Khadafi pode ser um dos homens mais diabolizados do momento, mas do líder líbio, o moçambicano João Cule e família receberam sempre “simpatia”, entre beijinhos inesperados em Maputo até ao tratamento médico na Líbia, às expensas do coronel.
Depois de ter sido tratado ao coração num dos melhores hospitais de Tripoli, hospedagem num hotel de quatro estrelas, ir a passeio num boeing 737 apenas com a tripulação e a sua família, até Benghazi, tudo a convite de Muammar Khadafi, o mecânico João Cule aceita a custo que é o seu benfeitor que está sob ataques de uma força multinacional autorizada pelas Nações Unidas.
“É muita pena, como pessoa, porque Muammar Khadafi, sem me conhecer, e do nada, ajudou-me pessoalmente e ajudou muitos países africanos”, lamenta, em entrevista à Lusa, no recato da sua casa no bairro do Alto-Maé, na capital moçambicana.
De fala lenta e acanhado, João Cule, agora com 67 anos, demonstra segurança, quando lembra que foi em 2003, durante uma deslocação oficial do chefe de Estado líbio a Maputo, que ele e a sua família receberam o convite de Muammar Khadafi para tratamento médico aos problemas cardíacos de que vinha padecendo.
“A secretária particular do Presidente (Muammar Khadafi) simpatizou com a minha filha na loja em que ela trabalha.
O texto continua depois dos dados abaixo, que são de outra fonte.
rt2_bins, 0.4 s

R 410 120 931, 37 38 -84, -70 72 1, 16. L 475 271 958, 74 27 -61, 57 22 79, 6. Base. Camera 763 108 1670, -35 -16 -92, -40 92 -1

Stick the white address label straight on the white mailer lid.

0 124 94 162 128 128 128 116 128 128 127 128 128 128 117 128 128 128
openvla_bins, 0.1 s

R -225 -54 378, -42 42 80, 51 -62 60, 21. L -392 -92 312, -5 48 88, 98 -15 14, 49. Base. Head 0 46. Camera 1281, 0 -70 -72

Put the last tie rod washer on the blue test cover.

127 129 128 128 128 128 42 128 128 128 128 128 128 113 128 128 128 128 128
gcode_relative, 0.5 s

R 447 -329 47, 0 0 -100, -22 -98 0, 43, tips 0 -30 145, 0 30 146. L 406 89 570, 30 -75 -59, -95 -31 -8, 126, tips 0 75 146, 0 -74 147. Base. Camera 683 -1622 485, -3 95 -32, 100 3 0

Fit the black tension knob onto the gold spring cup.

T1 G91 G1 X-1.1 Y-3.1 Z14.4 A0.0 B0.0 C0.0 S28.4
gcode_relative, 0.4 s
Ela apresentou a minha filha e as irmãs ao Presidente, receberam dois beijinhos cada e tiveram logo o convite do próprio para ir à Líbia”, conta João Cule.
Nas conversas com a secretária particular e com algumas das famosas guarda-costas de Khadafi, falou-se também da doença do pai e o convite incluiu tratamento médico.
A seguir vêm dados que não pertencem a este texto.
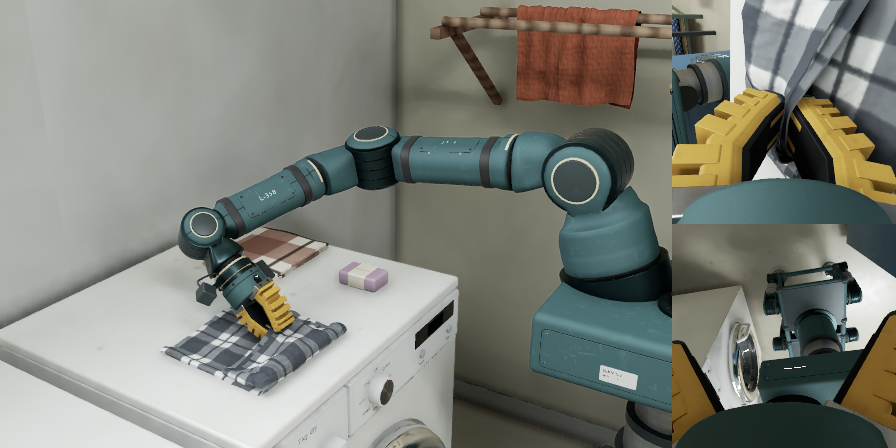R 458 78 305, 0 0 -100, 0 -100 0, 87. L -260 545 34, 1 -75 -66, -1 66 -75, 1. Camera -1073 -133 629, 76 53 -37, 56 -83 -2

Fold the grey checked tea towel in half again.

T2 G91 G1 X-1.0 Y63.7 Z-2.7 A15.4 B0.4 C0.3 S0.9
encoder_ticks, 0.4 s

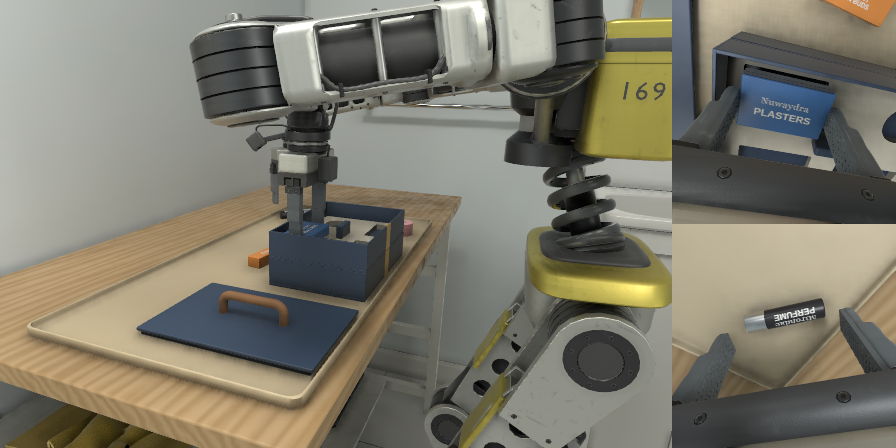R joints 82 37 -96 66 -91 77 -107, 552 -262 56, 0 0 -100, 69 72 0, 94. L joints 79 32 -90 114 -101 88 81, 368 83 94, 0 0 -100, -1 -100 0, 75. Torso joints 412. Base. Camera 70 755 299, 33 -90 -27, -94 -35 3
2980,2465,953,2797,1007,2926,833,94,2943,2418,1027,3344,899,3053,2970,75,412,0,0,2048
“No dia seguinte ao encontro com o Presidente, de manhã, ligou-nos o embaixador da Líbia, na altura era Abdala Anofeli e perguntou-nos se podíamos ir à Líbia, uma vez que o Presidente convidou e vai pagar tudo”, relata Lídia Cule.
Aceitar não foi fácil e diz logo as razões da hesitação: “Temia, porque ouvia isto e aquilo acerca do presidente Khadafi”, recorda João Cule, da reação ao convite do líder, cujas ameaças de esmagar “impiedosamente” a rebelião levaram a ONU a ordenar ataques à Líbia.
Mas o que parecia uma aventura, acabou como uma visita de sonho para João Cule e três dos seus filhos – a mulher não aceitou, porque temia Khadafi pelo que ouvia - e serviu para desmistificar a ideia de “monstro” que se criou à volta do chefe de Estado líbio.
Muammar Khadafi não estava só preocupado com a saúde do mais velho da família Cule, mas também com a felicidade dos três filhos que o acompanhavam.
“Quando as secretárias e as guarda-costas do Presidente quisessem viajar, iam buscar-nos ao hotel e também íamos. No início, fiquei um pouco assustada, porque eu nunca tive o prazer nem de apertar a mão a um dos nossos presidentes, ele é muito protegido, mas sempre nos tratou com muita simpatia, foi muito prazer para mim”, afirma Lídia Cule.
Das conversas com o estadista líbio, “sempre vestido de roupões”, Lídia Cule sublinha a insistência para que ela fizesse o ensino universitário na Líbia, aprendesse árabe (chegou a ter uma professora para o efeito) e se convertesse ao islamismo.
Mas, o calor, a distância da família e as saudades de Moçambique levaram os Cule a pedir o regresso à casa, após cerca de 45 dias passados entre o hotel, hospital e tendas do líder líbio.